Privacy

Your Privacy Rights Under the CCPA: A Consumer's Guide

Your Privacy Rights Under the CCPA: A Consumer's Guide

Flowsery Team
Flowsery Team
2 min read

TL;DR — Quick Answer

2 min read

The CCPA grants California consumers six key privacy rights including the right to know, delete, opt out of data sales, and limit sensitive data use -- but its opt-out model places more burden on consumers than the GDPR.

The California Consumer Privacy Act (CCPA) represents one of the most significant privacy laws in the United States. In the absence of comprehensive federal privacy legislation, California has become a forerunner for digital privacy, with other states using the CCPA as a model for their own laws.

Consumer Rights Under the CCPA

The CCPA establishes six key consumer rights, the last two added by the 2020 CPRA amendment:

Right to know: Consumers can request information about what personal data a business collects, its sources, the purposes of collection, and with whom it is shared. This is separate from a business's obligation to provide a notice at collection, which must be displayed proactively.

Right to delete or correct: Consumers can request erasure or correction of their personal information, with limited exceptions for publicly available data, credit reporting information, and data needed for legal claims. Businesses must comply within 90 days.

Right to opt out: Consumers can opt out of the sale and sharing of personal information. Websites must provide a visible "Do Not Sell Or Share" link. The law explicitly covers sharing data with advertising platforms for marketing and retargeting purposes. The Global Privacy Control (GPC) browser mechanism allows automated opt-out requests across all visited websites.

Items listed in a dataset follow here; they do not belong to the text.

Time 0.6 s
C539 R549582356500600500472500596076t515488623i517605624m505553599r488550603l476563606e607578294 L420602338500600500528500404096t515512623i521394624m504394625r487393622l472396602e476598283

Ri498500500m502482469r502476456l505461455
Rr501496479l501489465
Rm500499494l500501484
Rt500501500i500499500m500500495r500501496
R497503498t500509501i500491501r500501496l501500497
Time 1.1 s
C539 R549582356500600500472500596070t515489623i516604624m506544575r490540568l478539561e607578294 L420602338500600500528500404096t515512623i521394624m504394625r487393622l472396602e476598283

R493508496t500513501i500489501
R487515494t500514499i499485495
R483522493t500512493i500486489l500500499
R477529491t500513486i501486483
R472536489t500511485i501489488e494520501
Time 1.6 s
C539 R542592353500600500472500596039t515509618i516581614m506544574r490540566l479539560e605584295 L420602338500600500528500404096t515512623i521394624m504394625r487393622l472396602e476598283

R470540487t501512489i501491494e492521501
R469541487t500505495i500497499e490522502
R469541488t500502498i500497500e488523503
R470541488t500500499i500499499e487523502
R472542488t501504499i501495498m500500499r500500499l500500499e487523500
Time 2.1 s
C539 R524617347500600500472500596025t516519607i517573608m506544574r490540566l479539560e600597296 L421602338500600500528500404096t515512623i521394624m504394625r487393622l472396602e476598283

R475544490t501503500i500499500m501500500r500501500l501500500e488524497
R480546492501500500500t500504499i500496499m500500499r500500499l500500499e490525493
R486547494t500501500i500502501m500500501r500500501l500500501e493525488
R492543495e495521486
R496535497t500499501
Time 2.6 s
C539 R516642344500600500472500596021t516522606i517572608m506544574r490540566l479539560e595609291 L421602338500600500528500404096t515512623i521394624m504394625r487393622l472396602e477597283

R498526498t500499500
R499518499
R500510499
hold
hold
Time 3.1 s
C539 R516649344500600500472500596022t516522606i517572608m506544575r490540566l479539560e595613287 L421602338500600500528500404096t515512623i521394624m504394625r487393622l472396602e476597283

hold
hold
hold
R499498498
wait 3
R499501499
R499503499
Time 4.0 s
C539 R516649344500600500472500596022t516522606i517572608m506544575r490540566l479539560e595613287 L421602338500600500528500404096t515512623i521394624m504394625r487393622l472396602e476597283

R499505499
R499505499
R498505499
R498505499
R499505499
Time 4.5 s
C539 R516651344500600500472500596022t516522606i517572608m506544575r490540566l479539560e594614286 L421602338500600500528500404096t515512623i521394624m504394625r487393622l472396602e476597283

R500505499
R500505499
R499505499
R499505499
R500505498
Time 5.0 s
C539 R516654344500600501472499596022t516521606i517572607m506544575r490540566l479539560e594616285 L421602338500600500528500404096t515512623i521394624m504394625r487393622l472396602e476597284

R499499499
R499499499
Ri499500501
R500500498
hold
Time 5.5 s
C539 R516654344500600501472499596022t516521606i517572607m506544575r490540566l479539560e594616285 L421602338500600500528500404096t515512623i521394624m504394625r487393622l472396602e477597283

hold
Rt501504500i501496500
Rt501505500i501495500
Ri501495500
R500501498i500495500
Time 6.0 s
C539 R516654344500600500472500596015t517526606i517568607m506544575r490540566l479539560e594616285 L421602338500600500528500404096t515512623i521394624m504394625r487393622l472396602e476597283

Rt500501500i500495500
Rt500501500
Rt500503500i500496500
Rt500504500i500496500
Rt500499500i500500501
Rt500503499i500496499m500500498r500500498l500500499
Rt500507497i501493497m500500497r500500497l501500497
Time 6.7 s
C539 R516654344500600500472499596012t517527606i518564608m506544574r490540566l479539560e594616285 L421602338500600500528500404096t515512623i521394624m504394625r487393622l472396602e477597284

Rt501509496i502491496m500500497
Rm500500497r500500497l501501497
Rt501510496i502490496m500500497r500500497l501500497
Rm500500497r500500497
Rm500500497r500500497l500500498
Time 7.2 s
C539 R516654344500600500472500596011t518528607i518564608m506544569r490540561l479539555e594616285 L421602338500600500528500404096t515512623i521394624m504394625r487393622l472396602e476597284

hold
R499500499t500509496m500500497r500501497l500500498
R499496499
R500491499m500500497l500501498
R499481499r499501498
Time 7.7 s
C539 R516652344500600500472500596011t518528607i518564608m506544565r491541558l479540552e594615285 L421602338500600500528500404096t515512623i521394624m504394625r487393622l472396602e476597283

Right to limit sensitive information use: Certain data categories -- including government identifiers, precise geolocation, health data, genetic data, and information about sexual orientation -- receive additional protection. Consumers can restrict businesses to using this data only as strictly necessary to provide requested services.

Right of non-discrimination: Businesses cannot penalize consumers for exercising their CCPA rights.

How CCPA Compares to the GDPR

Some CCPA rights mirror GDPR provisions: the right to know, erasure, and correction function similarly across both frameworks. However, the underlying philosophies differ fundamentally.

The CCPA empowers consumers to decide about their data through opt-out mechanisms. Companies enjoy considerable freedom as long as consumers do not actively object. The GDPR takes the opposite approach, imposing strict upfront requirements on organizations before any data processing occurs.

The consumer-empowerment model has practical limitations. Visiting dozens of websites daily and individually managing opt-out preferences for each one is unrealistic. While Global Privacy Control helps, adoption remains limited. The GDPR's approach of placing the privacy burden on organizations rather than individuals arguably provides more effective protection, though at the cost of complex compliance requirements that can challenge smaller businesses.

On sensitive data, the CCPA's inclusion of precise geolocation and government identifiers is notably forward-thinking. However, the GDPR's prescriptive restrictions on sensitive data processing are considerably stronger than the CCPA's opt-out framework.